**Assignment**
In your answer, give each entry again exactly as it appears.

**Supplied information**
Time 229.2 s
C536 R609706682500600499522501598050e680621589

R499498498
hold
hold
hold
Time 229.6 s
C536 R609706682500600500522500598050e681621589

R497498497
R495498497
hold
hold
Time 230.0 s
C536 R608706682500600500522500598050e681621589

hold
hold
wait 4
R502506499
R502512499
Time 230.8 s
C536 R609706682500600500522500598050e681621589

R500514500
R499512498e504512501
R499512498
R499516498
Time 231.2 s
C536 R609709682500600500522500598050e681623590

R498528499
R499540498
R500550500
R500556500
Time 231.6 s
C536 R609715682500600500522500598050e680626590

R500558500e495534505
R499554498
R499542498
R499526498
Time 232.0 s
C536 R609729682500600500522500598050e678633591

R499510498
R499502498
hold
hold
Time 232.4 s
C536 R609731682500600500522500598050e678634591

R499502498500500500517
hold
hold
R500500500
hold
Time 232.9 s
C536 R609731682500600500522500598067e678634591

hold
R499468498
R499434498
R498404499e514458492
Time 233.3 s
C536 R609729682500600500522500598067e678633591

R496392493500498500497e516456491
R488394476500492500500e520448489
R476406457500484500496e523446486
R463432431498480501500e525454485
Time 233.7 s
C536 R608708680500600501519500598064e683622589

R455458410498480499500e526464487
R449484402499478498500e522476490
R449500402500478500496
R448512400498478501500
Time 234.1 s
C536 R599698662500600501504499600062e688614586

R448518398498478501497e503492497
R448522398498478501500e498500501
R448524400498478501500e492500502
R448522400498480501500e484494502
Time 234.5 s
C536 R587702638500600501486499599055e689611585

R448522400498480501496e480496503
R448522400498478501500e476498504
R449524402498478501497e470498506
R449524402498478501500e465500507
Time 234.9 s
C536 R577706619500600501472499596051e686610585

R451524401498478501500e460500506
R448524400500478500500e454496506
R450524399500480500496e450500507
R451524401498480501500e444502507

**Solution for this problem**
Time 229.2 s
C536 R609706682500600499522501598050e680621589

R499498498
hold
hold
hold
Time 229.6 s
C536 R609706682500600500522500598050e681621589

R497498497
R495498497
hold
hold
Time 230.0 s
C536 R608706682500600500522500598050e681621589

hold
hold
wait 4
R502506499
R502512499
Time 230.8 s
C536 R609706682500600500522500598050e681621589

R500514500
R499512498e504512501
R499512498
R499516498
Time 231.2 s
C536 R609709682500600500522500598050e681623590

R498528499
R499540498
R500550500
R500556500
Time 231.6 s
C536 R609715682500600500522500598050e680626590

R500558500e495534505
R499554498
R499542498
R499526498
Time 232.0 s
C536 R609729682500600500522500598050e678633591

R499510498
R499502498
hold
hold
Time 232.4 s
C536 R609731682500600500522500598050e678634591

R499502498500500500517
hold
hold
R500500500
hold
Time 232.9 s
C536 R609731682500600500522500598067e678634591

hold
R499468498
R499434498
R498404499e514458492
Time 233.3 s
C536 R609729682500600500522500598067e678633591

R496392493500498500497e516456491
R488394476500492500500e520448489
R476406457500484500496e523446486
R463432431498480501500e525454485
Time 233.7 s
C536 R608708680500600501519500598064e683622589

R455458410498480499500e526464487
R449484402499478498500e522476490
R449500402500478500496
R448512400498478501500
Time 234.1 s
C536 R599698662500600501504499600062e688614586

R448518398498478501497e503492497
R448522398498478501500e498500501
R448524400498478501500e492500502
R448522400498480501500e484494502
Time 234.5 s
C536 R587702638500600501486499599055e689611585

R448522400498480501496e480496503
R448522400498478501500e476498504
R449524402498478501497e470498506
R449524402498478501500e465500507
Time 234.9 s
C536 R577706619500600501472499596051e686610585

R451524401498478501500e460500506
R448524400500478500500e454496506
R450524399500480500496e450500507
R451524401498480501500e444502507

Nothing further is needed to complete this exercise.